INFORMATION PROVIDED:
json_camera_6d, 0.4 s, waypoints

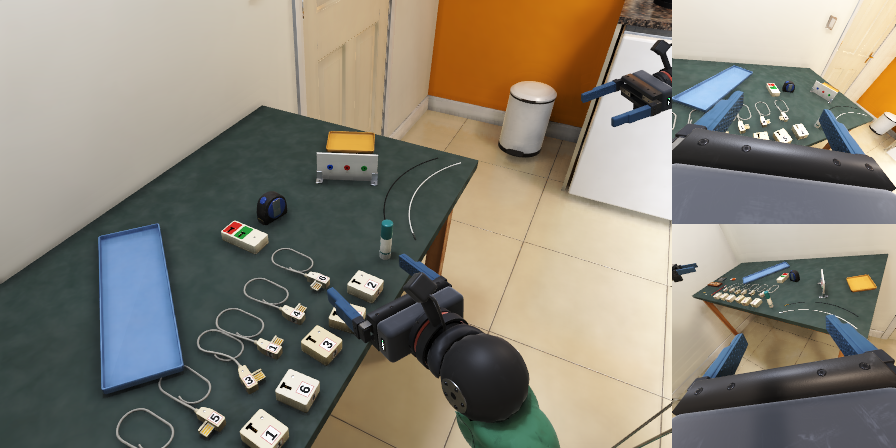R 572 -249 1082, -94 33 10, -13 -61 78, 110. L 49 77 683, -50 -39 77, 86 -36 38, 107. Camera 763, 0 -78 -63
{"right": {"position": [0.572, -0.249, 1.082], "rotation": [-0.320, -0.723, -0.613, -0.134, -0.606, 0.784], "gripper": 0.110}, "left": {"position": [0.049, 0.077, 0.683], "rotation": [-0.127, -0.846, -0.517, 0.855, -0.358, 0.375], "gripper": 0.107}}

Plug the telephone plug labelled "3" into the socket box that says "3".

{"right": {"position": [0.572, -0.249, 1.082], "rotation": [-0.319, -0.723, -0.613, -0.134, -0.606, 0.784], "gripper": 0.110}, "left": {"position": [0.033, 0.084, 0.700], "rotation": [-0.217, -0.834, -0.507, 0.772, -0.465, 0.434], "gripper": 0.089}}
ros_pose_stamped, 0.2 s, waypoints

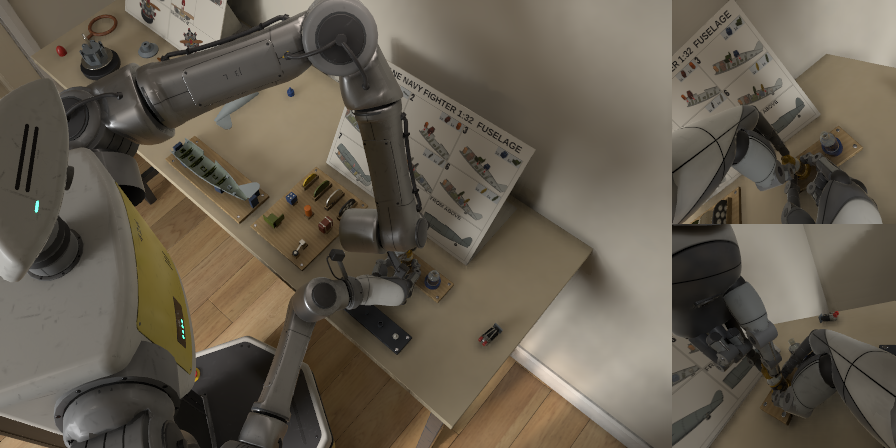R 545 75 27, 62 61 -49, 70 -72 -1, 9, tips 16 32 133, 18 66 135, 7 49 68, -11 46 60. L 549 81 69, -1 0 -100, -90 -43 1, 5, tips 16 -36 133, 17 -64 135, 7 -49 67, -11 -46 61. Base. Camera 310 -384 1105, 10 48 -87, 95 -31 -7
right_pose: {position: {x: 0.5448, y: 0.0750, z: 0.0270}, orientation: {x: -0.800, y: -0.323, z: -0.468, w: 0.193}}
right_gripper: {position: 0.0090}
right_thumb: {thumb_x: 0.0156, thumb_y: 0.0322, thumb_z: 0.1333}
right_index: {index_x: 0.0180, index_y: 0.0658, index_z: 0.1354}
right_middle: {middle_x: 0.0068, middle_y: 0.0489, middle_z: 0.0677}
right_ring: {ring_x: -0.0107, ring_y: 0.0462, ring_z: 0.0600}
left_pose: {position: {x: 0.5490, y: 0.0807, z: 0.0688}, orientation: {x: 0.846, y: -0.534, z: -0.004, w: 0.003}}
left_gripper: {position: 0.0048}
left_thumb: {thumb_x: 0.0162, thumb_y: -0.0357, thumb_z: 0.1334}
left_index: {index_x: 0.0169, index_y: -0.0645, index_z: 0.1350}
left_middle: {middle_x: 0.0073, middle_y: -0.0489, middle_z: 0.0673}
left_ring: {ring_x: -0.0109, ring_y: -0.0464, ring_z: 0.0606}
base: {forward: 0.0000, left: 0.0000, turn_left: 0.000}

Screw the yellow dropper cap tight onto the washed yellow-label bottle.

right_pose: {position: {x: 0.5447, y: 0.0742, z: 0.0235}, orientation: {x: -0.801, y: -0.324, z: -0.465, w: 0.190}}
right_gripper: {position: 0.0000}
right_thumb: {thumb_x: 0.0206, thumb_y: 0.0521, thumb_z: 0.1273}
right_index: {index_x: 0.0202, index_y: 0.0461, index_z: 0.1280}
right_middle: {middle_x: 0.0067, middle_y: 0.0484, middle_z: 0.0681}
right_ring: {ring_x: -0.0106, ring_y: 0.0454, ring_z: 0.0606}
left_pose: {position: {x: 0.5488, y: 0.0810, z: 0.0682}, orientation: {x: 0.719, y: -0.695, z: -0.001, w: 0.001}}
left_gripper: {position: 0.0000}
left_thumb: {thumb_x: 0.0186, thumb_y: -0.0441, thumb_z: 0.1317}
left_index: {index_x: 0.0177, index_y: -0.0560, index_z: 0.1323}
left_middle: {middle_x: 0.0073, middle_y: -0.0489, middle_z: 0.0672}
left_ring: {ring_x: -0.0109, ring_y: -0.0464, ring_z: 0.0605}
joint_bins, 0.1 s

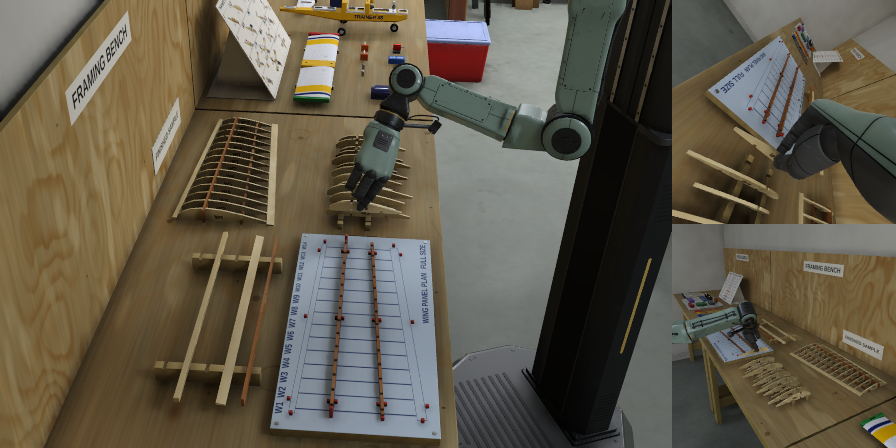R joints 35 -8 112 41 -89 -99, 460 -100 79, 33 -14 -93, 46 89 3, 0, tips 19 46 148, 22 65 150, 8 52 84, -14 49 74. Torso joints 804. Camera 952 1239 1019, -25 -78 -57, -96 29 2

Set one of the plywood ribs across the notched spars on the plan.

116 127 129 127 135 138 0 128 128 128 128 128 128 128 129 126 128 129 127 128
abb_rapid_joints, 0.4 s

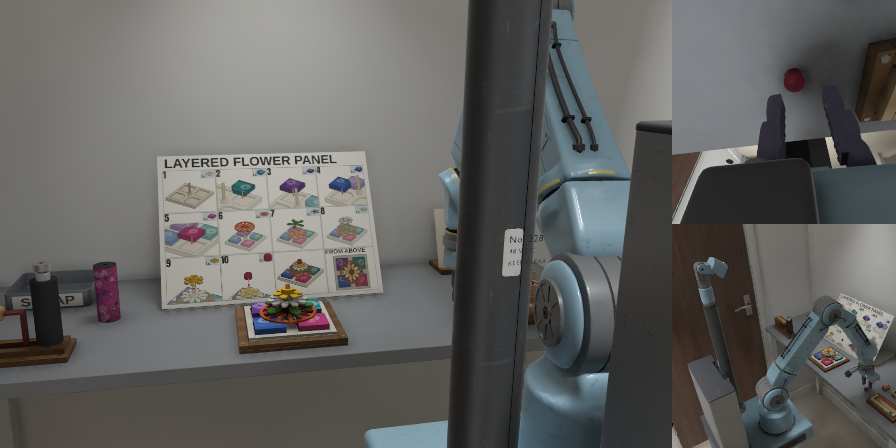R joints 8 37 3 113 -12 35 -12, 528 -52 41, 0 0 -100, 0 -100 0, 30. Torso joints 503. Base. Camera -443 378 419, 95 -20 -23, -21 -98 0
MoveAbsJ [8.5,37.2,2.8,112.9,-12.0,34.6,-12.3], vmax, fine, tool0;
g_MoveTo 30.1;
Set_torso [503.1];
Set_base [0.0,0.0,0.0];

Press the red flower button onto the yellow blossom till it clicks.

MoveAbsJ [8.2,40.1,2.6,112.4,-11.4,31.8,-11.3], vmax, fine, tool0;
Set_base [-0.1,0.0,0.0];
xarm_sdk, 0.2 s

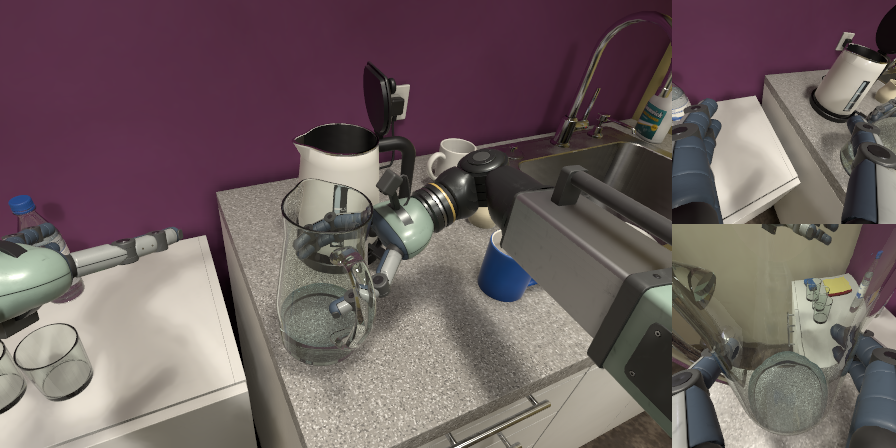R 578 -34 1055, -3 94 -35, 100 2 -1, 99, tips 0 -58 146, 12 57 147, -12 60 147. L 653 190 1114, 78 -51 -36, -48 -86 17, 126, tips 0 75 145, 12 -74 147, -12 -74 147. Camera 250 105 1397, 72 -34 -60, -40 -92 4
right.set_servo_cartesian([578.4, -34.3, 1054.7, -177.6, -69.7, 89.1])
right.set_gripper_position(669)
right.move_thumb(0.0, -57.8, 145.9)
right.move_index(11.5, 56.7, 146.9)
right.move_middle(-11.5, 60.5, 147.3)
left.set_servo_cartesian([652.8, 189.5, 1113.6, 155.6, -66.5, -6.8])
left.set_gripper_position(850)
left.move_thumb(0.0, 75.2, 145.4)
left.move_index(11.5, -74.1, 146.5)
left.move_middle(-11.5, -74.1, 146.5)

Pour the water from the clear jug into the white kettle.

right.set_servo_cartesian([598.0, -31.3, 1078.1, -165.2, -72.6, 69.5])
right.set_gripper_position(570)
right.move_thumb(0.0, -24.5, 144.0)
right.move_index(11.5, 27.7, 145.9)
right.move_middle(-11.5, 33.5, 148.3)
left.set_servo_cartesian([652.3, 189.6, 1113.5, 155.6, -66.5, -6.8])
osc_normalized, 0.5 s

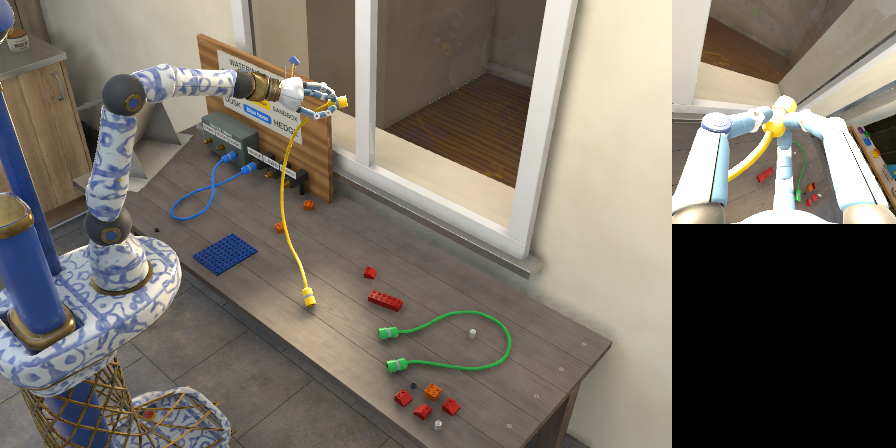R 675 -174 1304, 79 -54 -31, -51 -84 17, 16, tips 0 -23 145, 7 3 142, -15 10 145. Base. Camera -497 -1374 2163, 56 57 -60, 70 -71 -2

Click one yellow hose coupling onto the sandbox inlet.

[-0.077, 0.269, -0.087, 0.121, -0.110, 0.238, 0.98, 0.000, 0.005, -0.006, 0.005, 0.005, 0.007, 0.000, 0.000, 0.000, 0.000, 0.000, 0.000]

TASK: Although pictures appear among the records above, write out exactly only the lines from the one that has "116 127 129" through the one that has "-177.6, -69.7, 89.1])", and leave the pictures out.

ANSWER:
116 127 129 127 135 138 0 128 128 128 128 128 128 128 129 126 128 129 127 128
abb_rapid_joints, 0.4 s

R joints 8 37 3 113 -12 35 -12, 528 -52 41, 0 0 -100, 0 -100 0, 30. Torso joints 503. Base. Camera -443 378 419, 95 -20 -23, -21 -98 0
MoveAbsJ [8.5,37.2,2.8,112.9,-12.0,34.6,-12.3], vmax, fine, tool0;
g_MoveTo 30.1;
Set_torso [503.1];
Set_base [0.0,0.0,0.0];

Press the red flower button onto the yellow blossom till it clicks.

MoveAbsJ [8.2,40.1,2.6,112.4,-11.4,31.8,-11.3], vmax, fine, tool0;
Set_base [-0.1,0.0,0.0];
xarm_sdk, 0.2 s

R 578 -34 1055, -3 94 -35, 100 2 -1, 99, tips 0 -58 146, 12 57 147, -12 60 147. L 653 190 1114, 78 -51 -36, -48 -86 17, 126, tips 0 75 145, 12 -74 147, -12 -74 147. Camera 250 105 1397, 72 -34 -60, -40 -92 4
right.set_servo_cartesian([578.4, -34.3, 1054.7, -177.6, -69.7, 89.1])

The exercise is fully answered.